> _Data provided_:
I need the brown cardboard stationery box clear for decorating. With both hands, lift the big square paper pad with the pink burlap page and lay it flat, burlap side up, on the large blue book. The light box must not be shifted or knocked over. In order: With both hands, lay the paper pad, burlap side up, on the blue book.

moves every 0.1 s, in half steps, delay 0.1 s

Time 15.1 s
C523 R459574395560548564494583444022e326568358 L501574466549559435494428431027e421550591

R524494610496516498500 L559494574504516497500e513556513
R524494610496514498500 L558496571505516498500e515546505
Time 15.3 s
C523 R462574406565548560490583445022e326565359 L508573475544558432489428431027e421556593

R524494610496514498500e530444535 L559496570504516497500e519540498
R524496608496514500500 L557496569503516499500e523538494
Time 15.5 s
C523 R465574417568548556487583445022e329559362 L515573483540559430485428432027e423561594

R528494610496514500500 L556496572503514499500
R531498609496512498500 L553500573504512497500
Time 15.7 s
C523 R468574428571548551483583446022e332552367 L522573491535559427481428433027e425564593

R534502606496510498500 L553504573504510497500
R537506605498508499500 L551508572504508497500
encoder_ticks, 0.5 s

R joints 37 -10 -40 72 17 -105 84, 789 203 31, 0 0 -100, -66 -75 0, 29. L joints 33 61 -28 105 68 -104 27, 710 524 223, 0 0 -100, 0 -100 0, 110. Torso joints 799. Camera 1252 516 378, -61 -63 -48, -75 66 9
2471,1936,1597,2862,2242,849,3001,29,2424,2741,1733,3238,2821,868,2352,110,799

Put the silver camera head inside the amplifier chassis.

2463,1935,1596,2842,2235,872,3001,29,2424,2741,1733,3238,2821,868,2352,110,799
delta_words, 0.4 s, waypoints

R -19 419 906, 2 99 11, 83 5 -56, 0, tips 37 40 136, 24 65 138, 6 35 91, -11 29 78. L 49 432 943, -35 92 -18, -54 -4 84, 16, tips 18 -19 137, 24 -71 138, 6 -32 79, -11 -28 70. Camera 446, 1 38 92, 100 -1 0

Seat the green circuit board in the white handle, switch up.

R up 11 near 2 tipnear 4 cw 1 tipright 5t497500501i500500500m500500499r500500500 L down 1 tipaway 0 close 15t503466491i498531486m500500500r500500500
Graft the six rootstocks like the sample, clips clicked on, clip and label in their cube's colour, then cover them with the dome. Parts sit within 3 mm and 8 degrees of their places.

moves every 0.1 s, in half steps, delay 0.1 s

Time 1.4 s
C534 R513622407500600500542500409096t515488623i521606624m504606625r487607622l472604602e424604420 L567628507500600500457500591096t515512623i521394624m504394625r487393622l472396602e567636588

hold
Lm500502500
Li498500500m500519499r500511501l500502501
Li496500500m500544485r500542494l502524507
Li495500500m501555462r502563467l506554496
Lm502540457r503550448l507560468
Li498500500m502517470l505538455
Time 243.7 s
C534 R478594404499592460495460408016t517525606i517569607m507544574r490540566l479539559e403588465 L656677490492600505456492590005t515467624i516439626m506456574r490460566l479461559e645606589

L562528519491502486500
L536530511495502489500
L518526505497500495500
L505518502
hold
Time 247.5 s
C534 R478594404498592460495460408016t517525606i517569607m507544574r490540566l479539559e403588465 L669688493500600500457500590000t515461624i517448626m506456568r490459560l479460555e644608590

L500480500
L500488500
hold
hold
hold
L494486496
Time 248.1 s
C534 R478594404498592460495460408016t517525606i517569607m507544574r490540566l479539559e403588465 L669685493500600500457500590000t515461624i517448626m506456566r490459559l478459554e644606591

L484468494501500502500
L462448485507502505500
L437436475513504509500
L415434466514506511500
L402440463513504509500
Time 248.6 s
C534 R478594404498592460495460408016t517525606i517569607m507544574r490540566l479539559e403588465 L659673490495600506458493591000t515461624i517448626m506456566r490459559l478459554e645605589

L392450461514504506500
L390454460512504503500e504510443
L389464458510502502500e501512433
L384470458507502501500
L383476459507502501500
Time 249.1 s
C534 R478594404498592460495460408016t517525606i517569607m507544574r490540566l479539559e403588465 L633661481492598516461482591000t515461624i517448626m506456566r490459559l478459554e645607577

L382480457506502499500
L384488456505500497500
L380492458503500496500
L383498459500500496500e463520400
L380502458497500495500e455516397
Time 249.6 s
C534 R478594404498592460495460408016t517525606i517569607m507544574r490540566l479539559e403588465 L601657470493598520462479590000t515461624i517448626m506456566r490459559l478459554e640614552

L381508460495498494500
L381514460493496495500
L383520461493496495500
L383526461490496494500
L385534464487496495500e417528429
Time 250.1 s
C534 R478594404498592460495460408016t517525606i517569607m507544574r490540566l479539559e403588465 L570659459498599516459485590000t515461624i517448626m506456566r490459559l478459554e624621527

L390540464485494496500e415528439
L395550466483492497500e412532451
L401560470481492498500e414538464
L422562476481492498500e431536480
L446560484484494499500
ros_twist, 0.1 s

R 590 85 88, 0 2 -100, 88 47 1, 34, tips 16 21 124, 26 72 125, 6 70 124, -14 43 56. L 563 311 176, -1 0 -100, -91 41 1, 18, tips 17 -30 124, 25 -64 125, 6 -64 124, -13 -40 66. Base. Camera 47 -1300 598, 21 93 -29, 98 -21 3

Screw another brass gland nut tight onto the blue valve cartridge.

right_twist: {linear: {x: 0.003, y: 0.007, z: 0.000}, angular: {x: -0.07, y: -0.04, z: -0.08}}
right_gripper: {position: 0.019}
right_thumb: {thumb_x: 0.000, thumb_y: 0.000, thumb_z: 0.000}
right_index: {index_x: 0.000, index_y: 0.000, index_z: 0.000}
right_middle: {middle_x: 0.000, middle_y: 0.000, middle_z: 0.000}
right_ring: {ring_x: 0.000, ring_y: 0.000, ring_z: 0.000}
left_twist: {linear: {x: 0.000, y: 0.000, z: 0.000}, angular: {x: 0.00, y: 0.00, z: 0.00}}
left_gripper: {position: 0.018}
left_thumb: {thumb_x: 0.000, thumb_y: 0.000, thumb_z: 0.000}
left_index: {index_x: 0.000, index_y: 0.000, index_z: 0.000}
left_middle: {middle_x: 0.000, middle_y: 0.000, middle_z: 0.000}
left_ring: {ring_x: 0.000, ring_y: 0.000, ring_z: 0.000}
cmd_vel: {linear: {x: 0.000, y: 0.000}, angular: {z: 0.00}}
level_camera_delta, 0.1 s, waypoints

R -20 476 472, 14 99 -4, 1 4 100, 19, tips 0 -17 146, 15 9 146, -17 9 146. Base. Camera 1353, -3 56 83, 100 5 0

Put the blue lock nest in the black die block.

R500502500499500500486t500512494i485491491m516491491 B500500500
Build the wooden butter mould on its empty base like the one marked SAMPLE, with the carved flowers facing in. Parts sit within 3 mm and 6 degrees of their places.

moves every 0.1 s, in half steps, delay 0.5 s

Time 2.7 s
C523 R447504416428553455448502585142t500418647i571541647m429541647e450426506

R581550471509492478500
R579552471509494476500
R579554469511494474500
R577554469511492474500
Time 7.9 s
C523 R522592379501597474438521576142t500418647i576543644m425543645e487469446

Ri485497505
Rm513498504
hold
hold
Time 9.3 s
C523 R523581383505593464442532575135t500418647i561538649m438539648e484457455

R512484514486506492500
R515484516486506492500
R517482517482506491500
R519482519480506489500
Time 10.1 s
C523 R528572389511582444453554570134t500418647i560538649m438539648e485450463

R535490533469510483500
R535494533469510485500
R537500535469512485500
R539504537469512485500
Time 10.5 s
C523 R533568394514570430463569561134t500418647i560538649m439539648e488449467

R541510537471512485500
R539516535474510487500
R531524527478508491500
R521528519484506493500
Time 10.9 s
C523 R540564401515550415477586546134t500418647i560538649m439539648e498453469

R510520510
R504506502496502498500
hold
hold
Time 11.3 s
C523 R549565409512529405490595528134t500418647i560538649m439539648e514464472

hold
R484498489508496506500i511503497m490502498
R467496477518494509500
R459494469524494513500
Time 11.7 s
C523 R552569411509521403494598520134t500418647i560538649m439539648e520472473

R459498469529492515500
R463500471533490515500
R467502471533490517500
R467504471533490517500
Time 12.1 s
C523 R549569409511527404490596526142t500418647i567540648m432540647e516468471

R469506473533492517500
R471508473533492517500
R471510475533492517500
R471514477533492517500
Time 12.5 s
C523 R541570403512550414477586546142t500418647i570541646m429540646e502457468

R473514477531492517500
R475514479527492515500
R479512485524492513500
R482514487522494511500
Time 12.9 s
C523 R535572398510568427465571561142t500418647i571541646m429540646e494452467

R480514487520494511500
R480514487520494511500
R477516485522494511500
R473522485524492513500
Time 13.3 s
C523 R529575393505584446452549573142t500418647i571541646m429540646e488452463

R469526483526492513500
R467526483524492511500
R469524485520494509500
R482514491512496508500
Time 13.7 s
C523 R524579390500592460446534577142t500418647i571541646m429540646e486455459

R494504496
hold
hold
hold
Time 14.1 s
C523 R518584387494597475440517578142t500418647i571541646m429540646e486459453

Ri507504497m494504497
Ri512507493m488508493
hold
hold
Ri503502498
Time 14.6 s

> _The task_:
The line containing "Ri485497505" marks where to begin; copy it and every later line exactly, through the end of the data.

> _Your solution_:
Ri485497505
Rm513498504
hold
hold
Time 9.3 s
C523 R523581383505593464442532575135t500418647i561538649m438539648e484457455

R512484514486506492500
R515484516486506492500
R517482517482506491500
R519482519480506489500
Time 10.1 s
C523 R528572389511582444453554570134t500418647i560538649m438539648e485450463

R535490533469510483500
R535494533469510485500
R537500535469512485500
R539504537469512485500
Time 10.5 s
C523 R533568394514570430463569561134t500418647i560538649m439539648e488449467

R541510537471512485500
R539516535474510487500
R531524527478508491500
R521528519484506493500
Time 10.9 s
C523 R540564401515550415477586546134t500418647i560538649m439539648e498453469

R510520510
R504506502496502498500
hold
hold
Time 11.3 s
C523 R549565409512529405490595528134t500418647i560538649m439539648e514464472

hold
R484498489508496506500i511503497m490502498
R467496477518494509500
R459494469524494513500
Time 11.7 s
C523 R552569411509521403494598520134t500418647i560538649m439539648e520472473

R459498469529492515500
R463500471533490515500
R467502471533490517500
R467504471533490517500
Time 12.1 s
C523 R549569409511527404490596526142t500418647i567540648m432540647e516468471

R469506473533492517500
R471508473533492517500
R471510475533492517500
R471514477533492517500
Time 12.5 s
C523 R541570403512550414477586546142t500418647i570541646m429540646e502457468

R473514477531492517500
R475514479527492515500
R479512485524492513500
R482514487522494511500
Time 12.9 s
C523 R535572398510568427465571561142t500418647i571541646m429540646e494452467

R480514487520494511500
R480514487520494511500
R477516485522494511500
R473522485524492513500
Time 13.3 s
C523 R529575393505584446452549573142t500418647i571541646m429540646e488452463

R469526483526492513500
R467526483524492511500
R469524485520494509500
R482514491512496508500
Time 13.7 s
C523 R524579390500592460446534577142t500418647i571541646m429540646e486455459

R494504496
hold
hold
hold
Time 14.1 s
C523 R518584387494597475440517578142t500418647i571541646m429540646e486459453

Ri507504497m494504497
Ri512507493m488508493
hold
hold
Ri503502498
Time 14.6 s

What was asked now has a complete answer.